The U.S. Equal Employment Opportunity Commission (EEOC) has urged an Illinois federal court to keep its lawsuit against a hog farm alive. The EEOC accuses the farm’s president and a worker of harassing a transgender female employee, asserting that sufficient details support its claims.
EEOC Trans Worker’s Harassment : EEOC Fights to Sustain Title VII Suit
In a Thursday response, the EEOC requested the court deny Sis-Bro Inc.’s motion to dismiss the Title VII suit. The suit, filed on behalf of an unidentified former employee, claims she was forced to resign after a co-worker exposed himself and made unwanted sexual advances.
Sis-Bro argued in May that the EEOC’s complaint lacked specifics and seemed generic because it did not identify any individuals. However, the EEOC countered that the company knows who is referenced in the complaint, which contains ample facts to substantiate the allegations.

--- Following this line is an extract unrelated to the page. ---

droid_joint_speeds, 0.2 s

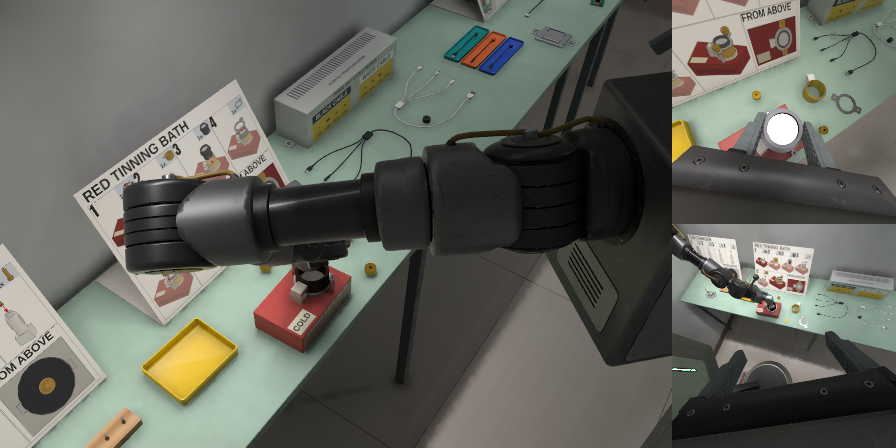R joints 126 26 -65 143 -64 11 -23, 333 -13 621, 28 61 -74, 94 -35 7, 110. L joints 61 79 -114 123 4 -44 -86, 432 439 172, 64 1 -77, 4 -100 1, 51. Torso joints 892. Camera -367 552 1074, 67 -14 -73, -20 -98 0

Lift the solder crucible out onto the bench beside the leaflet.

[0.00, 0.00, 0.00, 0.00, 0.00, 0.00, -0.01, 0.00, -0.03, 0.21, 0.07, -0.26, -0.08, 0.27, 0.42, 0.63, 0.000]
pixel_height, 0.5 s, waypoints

“Sis-Bro relies on misrepresentations of the allegations in the complaint, strategic ignorance of documents that it acknowledges are part of the complaint, demands for factual pleading far beyond what is required by the law, and misstatements of precedent in order to contort EEOC’s complaint into a complaint that allegedly fails to state a claim,” the EEOC stated.
Harassment and Forced Resignation
The EEOC sued the New Athens, Illinois, hog farm in March. The complaint alleges the company’s president persistently used the employee’s former name and criticized her gender-affirming care when she began her transition in 2018. The situation escalated when a new employee touched her breasts, exposed himself, and frequently made unwanted sexual comments.